大梁物种丰富,各类牛乳制品都十分便宜,尤其是制作糖水经常要用到的西米,这种东西淮南城的人吃得不多,所以价格十分昂贵,可要是去大梁买,就会便宜一倍不止。
“是,主子放心。”
景福接过装修图纸,笑着应下。
江杏见楚子渊并未开口,神色似在沉思,以为他是不想舟车劳顿,想了想,便体贴道:“阿煦,你若是不想去,也可以留在铺子里。”
“我跟着你。
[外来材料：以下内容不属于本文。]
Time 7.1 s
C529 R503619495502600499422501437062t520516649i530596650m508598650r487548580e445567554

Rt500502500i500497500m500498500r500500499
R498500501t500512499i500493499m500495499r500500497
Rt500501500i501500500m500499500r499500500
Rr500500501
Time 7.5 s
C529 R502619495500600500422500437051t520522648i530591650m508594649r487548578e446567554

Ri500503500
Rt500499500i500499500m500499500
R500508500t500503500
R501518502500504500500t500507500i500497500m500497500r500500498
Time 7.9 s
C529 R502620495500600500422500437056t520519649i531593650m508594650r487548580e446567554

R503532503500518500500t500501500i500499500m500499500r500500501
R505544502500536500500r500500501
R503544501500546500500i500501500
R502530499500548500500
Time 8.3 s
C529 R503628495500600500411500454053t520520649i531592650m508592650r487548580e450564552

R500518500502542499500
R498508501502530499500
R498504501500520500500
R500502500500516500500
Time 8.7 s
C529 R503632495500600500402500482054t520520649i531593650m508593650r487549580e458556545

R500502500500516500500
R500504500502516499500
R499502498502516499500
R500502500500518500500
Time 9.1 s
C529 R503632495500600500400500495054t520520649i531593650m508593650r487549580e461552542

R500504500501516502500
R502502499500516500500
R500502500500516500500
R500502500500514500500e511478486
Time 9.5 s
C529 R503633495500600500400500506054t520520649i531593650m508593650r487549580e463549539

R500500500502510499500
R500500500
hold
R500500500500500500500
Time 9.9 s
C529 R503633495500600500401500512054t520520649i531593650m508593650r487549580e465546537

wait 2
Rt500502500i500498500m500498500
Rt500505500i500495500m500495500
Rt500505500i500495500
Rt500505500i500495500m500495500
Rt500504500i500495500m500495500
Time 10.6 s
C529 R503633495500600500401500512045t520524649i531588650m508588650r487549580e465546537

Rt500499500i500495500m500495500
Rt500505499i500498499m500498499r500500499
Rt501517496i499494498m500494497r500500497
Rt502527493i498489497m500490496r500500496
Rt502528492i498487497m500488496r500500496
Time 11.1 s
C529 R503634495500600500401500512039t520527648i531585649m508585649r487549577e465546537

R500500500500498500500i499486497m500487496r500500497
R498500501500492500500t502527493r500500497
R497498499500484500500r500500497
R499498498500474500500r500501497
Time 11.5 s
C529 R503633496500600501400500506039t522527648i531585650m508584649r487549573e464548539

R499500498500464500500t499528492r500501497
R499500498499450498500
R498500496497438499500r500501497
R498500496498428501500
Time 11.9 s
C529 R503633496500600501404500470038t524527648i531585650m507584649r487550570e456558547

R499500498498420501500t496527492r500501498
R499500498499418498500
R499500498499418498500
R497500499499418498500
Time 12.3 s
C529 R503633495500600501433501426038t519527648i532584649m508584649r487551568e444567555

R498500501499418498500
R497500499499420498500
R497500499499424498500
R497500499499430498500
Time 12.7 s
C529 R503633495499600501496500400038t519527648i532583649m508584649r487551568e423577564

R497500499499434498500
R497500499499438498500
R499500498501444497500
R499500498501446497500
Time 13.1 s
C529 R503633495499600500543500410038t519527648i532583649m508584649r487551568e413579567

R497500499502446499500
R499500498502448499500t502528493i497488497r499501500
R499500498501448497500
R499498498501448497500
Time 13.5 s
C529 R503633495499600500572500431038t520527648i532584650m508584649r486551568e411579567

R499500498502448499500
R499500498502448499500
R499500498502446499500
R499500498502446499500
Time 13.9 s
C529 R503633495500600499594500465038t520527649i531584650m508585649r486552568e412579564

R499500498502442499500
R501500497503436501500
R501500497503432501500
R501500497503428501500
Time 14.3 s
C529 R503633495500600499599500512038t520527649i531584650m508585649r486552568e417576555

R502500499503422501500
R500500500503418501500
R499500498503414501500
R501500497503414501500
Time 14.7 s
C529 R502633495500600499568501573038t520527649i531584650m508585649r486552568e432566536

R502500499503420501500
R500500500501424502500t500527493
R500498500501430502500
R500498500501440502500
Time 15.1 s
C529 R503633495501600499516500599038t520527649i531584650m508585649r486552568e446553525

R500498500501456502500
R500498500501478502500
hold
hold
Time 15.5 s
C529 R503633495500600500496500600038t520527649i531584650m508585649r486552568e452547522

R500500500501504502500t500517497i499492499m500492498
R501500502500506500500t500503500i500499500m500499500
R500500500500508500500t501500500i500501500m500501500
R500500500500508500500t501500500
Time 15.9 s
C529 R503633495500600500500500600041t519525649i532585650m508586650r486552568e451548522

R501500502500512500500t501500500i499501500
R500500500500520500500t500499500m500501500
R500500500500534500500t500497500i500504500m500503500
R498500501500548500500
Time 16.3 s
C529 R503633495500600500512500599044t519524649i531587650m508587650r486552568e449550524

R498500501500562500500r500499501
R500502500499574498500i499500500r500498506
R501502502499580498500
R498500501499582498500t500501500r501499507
”楚子渊果断开口道。
他怎么可能放心让她离开自己的视线。
他方才沉思只是想起了当初那张写着劫掠石榆,引他出去的信纸上印有大梁统帅的印章。
可奇怪的是,当时大梁跟大周已经签订了休战和解书,大梁皇帝更允诺会将亲生的长公主送来大周和亲。
楚子渊实在想不通,在这样的情况下,大梁设法劫持大周的副将,只会引起新一轮的战争,如此不讨好,意欲何为。
楚子渊动了动肩,当初那支利箭穿胸而过的疼痛,仿佛如今还能感受到。
男人的眼神变了变,眼底的暗涌一闪而过,正好此行可以一并查清楚当初之事。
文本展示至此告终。